One solution is to re-sequence your code. e.g. unroll loops or pre-fetch textures.
The sequencer in Xenos is programmable, allowing devs to fine-tune the coherency of code execution. That is, to define thread-switching points in their code, rather than allowing Xenos to apply its default behaviour. This means Xenos will run with less thread-switches (in total), where every thread-switch costs time through latency (if the latency can't otherwise be hidden).
Xenos's default behaviour is to thread-switch whenever it sees a latency-inducing instruction (e.g. TEX or BR). So, by lumping TEX operations together and then saying "now you can switch threads", Xenos can reduce the 2 or 3 separate thread-switches to a single thread-switch. That reduces the total number of ALU instructions that are required to hide these TEX instructions.
The first task for devs is to tweak data formats (stored as textures or vertex streams) so that access patterns are efficient. i.e. the minimum number of fetches are performed. Additionally, since Xenos offers a choice of access techniques, the dev has to evaluate them.

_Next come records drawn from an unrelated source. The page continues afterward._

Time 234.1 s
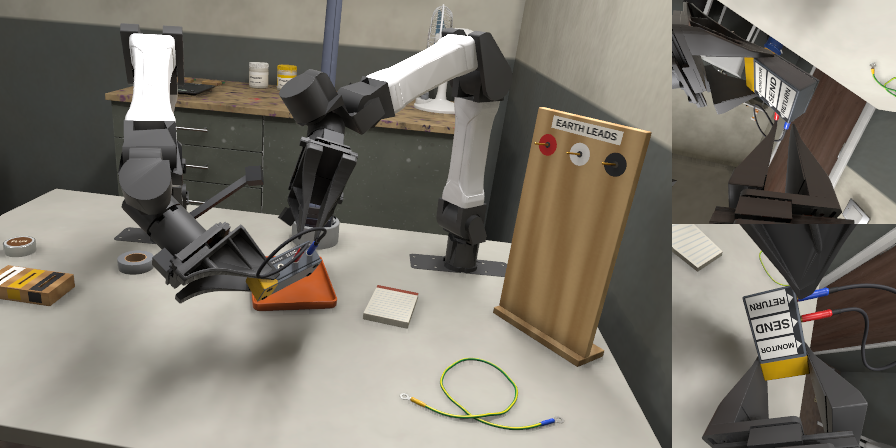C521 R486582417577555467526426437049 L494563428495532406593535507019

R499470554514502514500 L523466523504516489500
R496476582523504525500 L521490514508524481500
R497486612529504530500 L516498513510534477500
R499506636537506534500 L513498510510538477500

In a unified architecture, you can't evaluate the performance of a shader in isolation. You can't write a shader and say "TEX ops take this long, ALU ops this long and branches this long, so the total time is xxx, so we can get X fps". You can only say that's the minimum time they'll take. When the pipelines are doing a mix of work (for other pixels, say, or for vertices as well as pixels) then bandwidth limits or full buffers will cause blips. Ultimately the programmer is exposed to concurrency issues.
Another way of putting it is that the programmer has better control of concurrency issues in Xenos - in traditional GPUs, when resource limits are reached, the dev has to tackle the problem indirectly, rewriting code in the hope that the new usage pattern will eke-out better performance. In theory Xenos provides direct control and more options to control execution and resource usage.
Since the SDK for Xenos is still not complete, devs are currently in see-but-can't-touch hell...
Naturally, as someone who has never written shader code, nor coded for Xenos, I can only summarise the general concepts.
Jawed